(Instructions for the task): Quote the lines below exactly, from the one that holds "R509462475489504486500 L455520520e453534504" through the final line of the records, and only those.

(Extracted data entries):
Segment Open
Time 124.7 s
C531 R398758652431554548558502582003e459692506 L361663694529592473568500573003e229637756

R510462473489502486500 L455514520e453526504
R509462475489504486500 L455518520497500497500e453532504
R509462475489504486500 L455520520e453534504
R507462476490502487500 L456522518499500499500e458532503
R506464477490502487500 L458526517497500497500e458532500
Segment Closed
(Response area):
R509462475489504486500 L455520520e453534504
R507462476490502487500 L456522518499500499500e458532503
R506464477490502487500 L458526517497500497500e458532500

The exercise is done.